BTW i didn’t start training to fight you. get over yourself. i started training to defend myself against the entire World.
i blame CERN. when those swiss phaggots flipped the switch to ON, they put us on a different timeline. old tacos is long gone. new tacos invests in the most evil companies. the same type of companies that classic tacos would’ve gone on an epic rant about. now he’s a palantir shareholder. lockheed martin. old tacos got sad about Iraqi orphans getting droned. new tacos checks his fidelity and smiles like the cheshire cat when it shows green. there’s a holiday called juneteenth now. harry and meghan merkle had the #1 most popular podcast on spotify. trump is suddenly a criminal facing federal indictment. they found boxes upon boxes of classified docs in his house.

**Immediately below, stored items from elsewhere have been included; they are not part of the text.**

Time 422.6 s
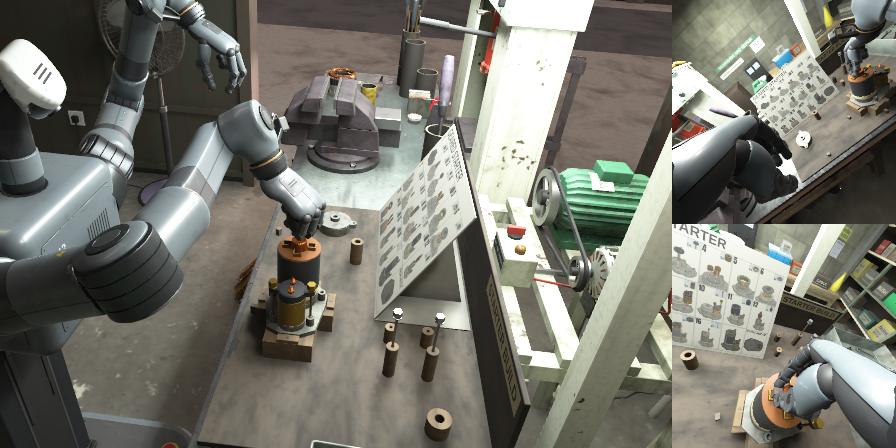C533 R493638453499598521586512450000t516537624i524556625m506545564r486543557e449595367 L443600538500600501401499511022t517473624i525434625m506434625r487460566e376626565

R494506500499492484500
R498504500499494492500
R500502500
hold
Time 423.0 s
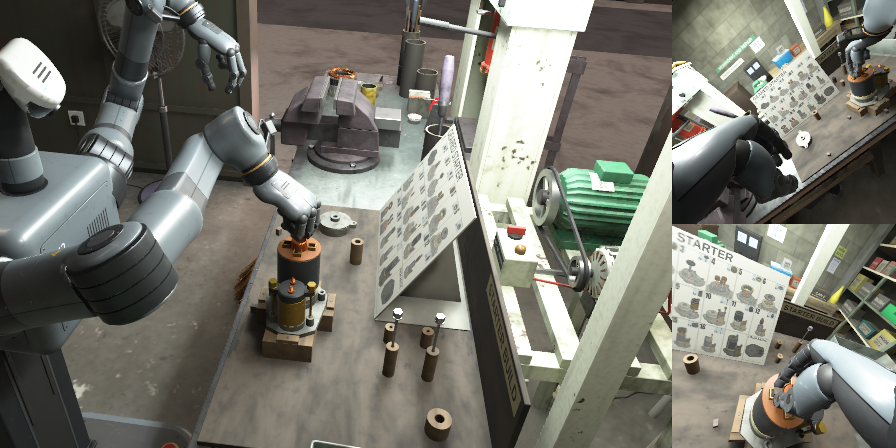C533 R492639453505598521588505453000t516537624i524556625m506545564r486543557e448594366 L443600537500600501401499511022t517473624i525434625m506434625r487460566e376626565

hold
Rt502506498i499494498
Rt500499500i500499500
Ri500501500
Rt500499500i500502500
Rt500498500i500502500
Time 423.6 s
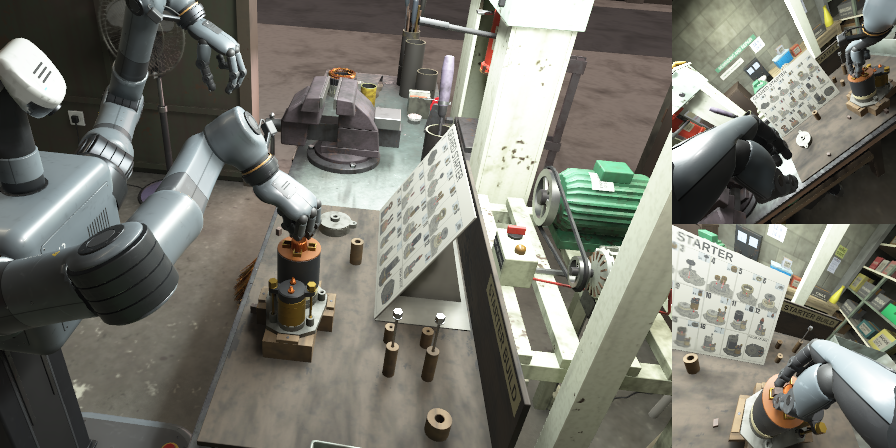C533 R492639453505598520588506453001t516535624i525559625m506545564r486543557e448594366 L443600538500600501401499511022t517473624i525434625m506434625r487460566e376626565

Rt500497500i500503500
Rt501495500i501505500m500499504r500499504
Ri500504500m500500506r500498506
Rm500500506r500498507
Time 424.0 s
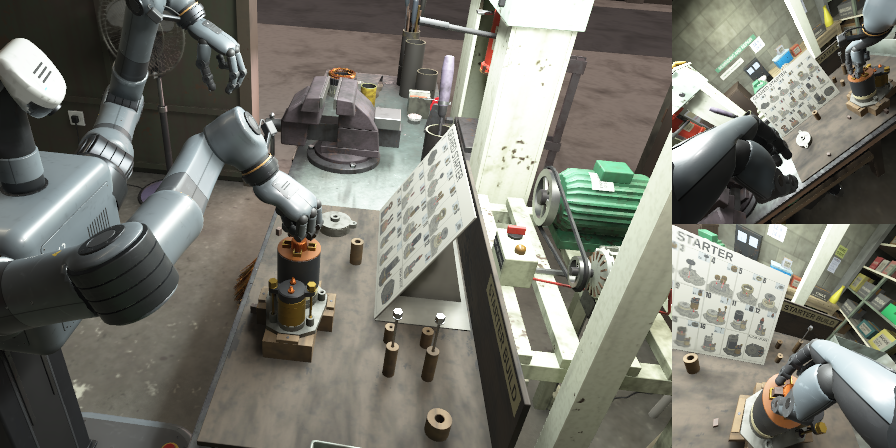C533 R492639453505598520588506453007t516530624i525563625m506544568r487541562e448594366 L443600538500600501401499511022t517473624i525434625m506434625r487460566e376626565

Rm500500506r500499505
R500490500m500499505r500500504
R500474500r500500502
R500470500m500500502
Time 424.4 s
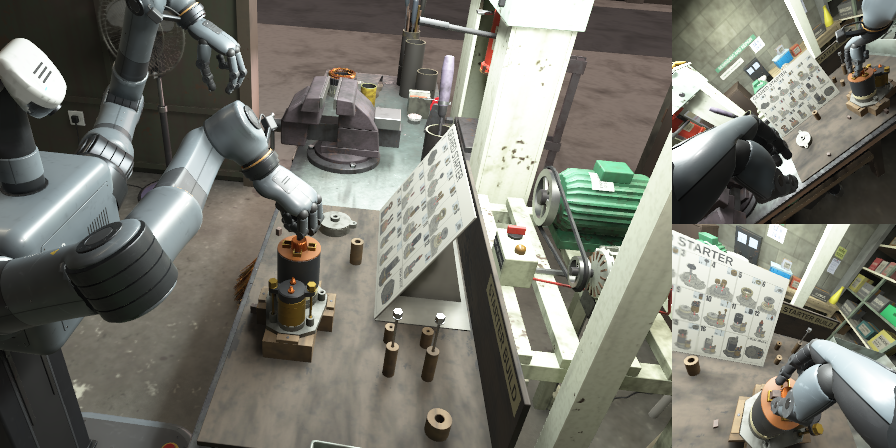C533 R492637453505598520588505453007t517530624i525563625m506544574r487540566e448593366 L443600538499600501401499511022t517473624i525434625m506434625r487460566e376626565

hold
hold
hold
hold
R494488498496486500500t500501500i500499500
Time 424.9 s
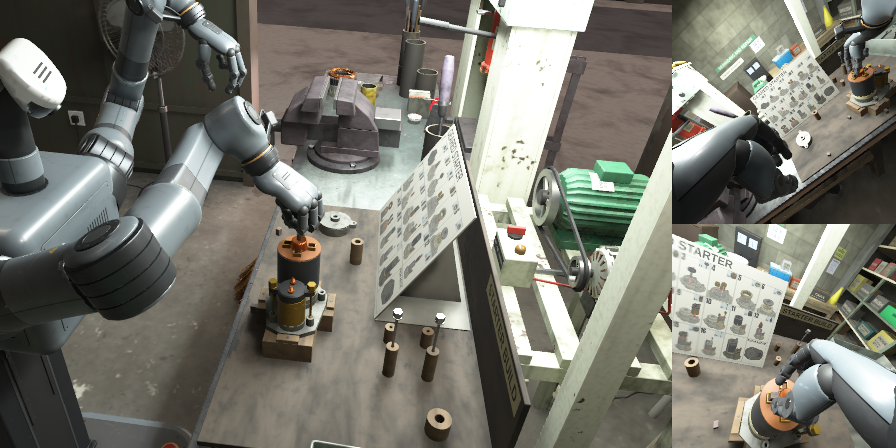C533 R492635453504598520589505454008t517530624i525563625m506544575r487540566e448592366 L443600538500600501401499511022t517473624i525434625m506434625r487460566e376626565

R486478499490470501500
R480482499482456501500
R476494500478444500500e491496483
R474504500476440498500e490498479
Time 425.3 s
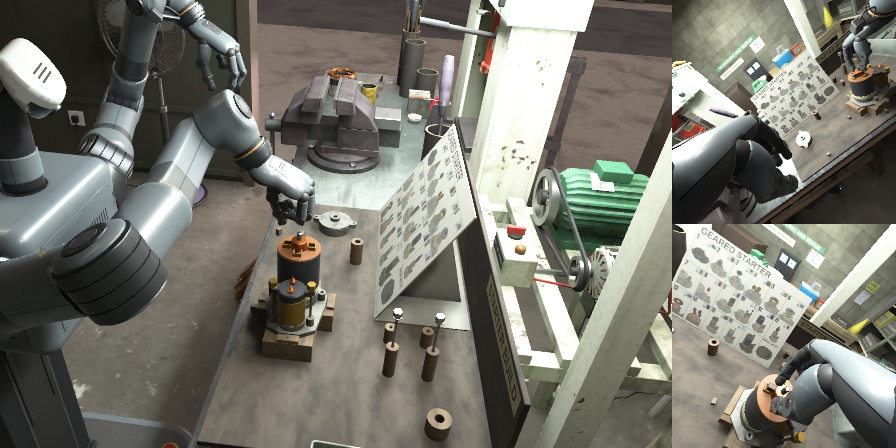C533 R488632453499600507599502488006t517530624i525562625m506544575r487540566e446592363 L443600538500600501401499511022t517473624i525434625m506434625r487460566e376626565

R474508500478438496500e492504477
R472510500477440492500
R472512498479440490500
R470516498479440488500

anyway. new tacos doesn’t even lust about asians exclusively. now it’s an El Salvadoran in her 20s? wtf. that’s not an age appropriate pinay with silky hair and a nice smile. perky tits with pencil eraser nipples that point upward. the times they are a changing. remember steve jobs? that was his favorite quote. now it’s all about musk and bezos. i miss the old timeline. i miss the old deltacos.
this is an ELON MUSK board, you rat bastard. get out.
Far better than anything you’ve ever written:
https://old.reddit.com/r/redscarepod/comments/14vwmur/in_2015_i_moved_to_north_dakota_to_work_in_the/
just reddited it, was a waste of time and boring. no twists, spins, sidekicks, no punch, no humor. who gives a flying FVCK about a bunch of losers and cucks working in the middle of nowhere. what makes this “good” in your mind is beyond my comprehension.
Bon appetit ***. Fucking loser. You’ll have nothing.
Peace and love to you.
Pimp handed by God into cement. Suck my dick.
Pray for my fortune, bitch-ass
Glad you got your Twitter back, Tacos. Keep the faith! I know you will.
You look 10 years older than you are.
VAXXED
Tacos needs to embrace the fact that he lives in the greatest city in America. LA is basically the NYC of the west coast, let’s be honest. If you are not constantly filling your calendar with fun things to do in LA, then you are clearly missing out. Do something interesting in LA. Pick anything. This is the most dynamic town in the world. Everyone knows about Los Angeles. Everyone wants to visit or live here. You are a sick idiot if you are not constantly having fun in the City of Angels.